AOD-9604: the GH 176-191 lipolytic fragment that made it to Phase IIb trials — and what those trials actually showed.
AOD-9604 is a 16-amino-acid C-terminal fragment of human growth hormone (residues 176–191) developed by Metabolic Pharmaceuticals in Melbourne, Australia. It retains the lipolytic (fat-burning) activity of GH without stimulating GH receptor-mediated anabolic effects, IGF-1 elevation, or insulin resistance. It completed Phase IIb clinical trials for obesity. The trials showed modest weight loss that did not reach statistical significance at the primary endpoint — which explains why it never reached approval, and why the vendor narrative around this compound requires careful reading.
- C-terminal GH fragment (residues 176–191) with a disulfide bond between Cys 182 and Cys 189.
- Mechanism: stimulates lipolysis via β3-adrenergic receptor pathway; does not activate GH receptor or raise IGF-1.
- Rodent data: consistent fat mass reduction without affecting lean mass or insulin sensitivity.
- Phase IIb trials (METABOLIFE, Metabolic Pharmaceuticals): modest weight loss (~2–3 kg at 24 weeks) that did not reach statistical significance at the primary endpoint.
- GRAS (Generally Recognized as Safe) status was granted by FDA for food use — sometimes misrepresented as evidence of efficacy for weight loss.
- No anabolic or IGF-1-raising activity — key difference from full-length GH.
The GH lipolysis mechanism — separated from anabolism
Full-length growth hormone has two distinct metabolic activities that are mechanistically separable:
- GH receptor activation → IGF-1 → anabolic effects. GH binds the GH receptor, stimulates IGF-1 production, and drives protein synthesis and muscle growth.
- Direct lipolytic activity → fat mobilization. GH stimulates lipolysis in adipocytes independently of IGF-1 — via upregulation of hormone-sensitive lipase and β-adrenergic signaling. This activity is localized to the C-terminal region of the GH molecule.
AOD-9604 was engineered to retain only the second activity. It corresponds to the C-terminal lipolytic domain (residues 176–191) and lacks the N-terminal and central regions responsible for GH receptor binding and IGF-1 stimulation. Consequently, AOD-9604 in rodent models shows fat mass reduction without the IGF-1 elevation, insulin resistance, or acromegaly risk associated with full GH administration.
The rodent evidence
Preclinical evidence for AOD-9604 is consistent across several rodent models:
- Ng et al. (2000) showed that AOD-9604 reduced fat mass in obese mice by approximately 50% over 12 weeks without affecting lean mass or causing insulin resistance (PMID: 10917126).
- The lipolytic mechanism involves β3-adrenergic receptor stimulation in adipocytes, leading to activation of hormone-sensitive lipase and triglyceride hydrolysis — consistent with the fragment's proposed mechanism.
- No growth-promoting effects were observed — fat-free mass was unchanged, confirming the absence of IGF-1-mediated anabolism.

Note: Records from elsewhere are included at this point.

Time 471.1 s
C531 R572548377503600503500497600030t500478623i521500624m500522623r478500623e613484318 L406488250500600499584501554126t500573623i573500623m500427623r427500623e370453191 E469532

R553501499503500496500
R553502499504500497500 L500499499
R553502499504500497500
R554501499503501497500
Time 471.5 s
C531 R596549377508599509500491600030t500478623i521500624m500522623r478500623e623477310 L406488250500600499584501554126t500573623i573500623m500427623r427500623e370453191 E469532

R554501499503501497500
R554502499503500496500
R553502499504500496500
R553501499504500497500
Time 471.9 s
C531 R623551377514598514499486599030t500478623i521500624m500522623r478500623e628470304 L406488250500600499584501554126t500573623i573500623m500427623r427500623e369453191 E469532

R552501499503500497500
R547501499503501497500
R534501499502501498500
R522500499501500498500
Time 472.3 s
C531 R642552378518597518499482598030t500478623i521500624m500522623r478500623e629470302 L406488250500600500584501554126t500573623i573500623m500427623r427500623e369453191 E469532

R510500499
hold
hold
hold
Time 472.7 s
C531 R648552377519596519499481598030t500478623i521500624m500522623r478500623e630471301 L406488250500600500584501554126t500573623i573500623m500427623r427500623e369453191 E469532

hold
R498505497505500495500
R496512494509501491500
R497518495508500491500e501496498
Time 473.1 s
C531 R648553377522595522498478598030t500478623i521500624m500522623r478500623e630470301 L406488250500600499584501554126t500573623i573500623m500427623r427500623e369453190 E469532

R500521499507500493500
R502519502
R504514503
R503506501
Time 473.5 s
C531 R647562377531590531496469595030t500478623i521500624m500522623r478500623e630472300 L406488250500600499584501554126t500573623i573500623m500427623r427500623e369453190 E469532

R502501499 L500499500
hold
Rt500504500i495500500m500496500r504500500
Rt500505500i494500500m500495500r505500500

- Additional rodent studies examined cartilage repair and osteoarthritis models, finding some joint-protective effects — explaining why AOD-9604 is sometimes marketed for both fat loss and joint support (PMID: 24256678).
The Phase IIb trials — what actually happened
Metabolic Pharmaceuticals ran Phase IIb clinical trials (the METABOLIFE program) of oral AOD-9604 in overweight and obese adults. The trials are the most important context for evaluating vendor claims:
- Multiple dose levels were tested (1, 5, 10, 20, 30 mg/day orally) over 12 and 24 weeks.
- Results showed modest weight loss at all dose levels — approximately 2–3 kg at 24 weeks — but the difference from placebo was not statistically significant at the primary endpoint in the pivotal trial.
- The 1 mg/day dose outperformed some higher doses in some analyses — a dose-response pattern inconsistent with a simple pharmacological effect, complicating interpretation.
- Adverse event profile was favorable — no significant safety signals emerged, which led to FDA granting GRAS status for food use at low doses.
The GRAS designation is frequently misrepresented by vendors as proof of efficacy. GRAS means "safe at a given level in food products." It does not mean effective as a weight-loss compound. The Phase IIb failure on primary efficacy endpoints is the more relevant fact.
AOD-9604 vs. GLP-1 agonists: the comparison vendors avoid
In the contemporary obesity pharmacology context, AOD-9604's ~2–3 kg weight loss at 24 weeks compares unfavorably with GLP-1 agonists like semaglutide (~15% body weight loss at 68 weeks in the STEP-1 trial) and tirzepatide (~20% at 72 weeks). AOD-9604's lipolytic mechanism is pharmacologically interesting — and its favorable safety profile, including no insulin resistance or IGF-1 elevation, is a real advantage over full GH. But the magnitude of effect from the clinical trials does not support the marketing positioning as a significant anti-obesity compound by 2026 standards.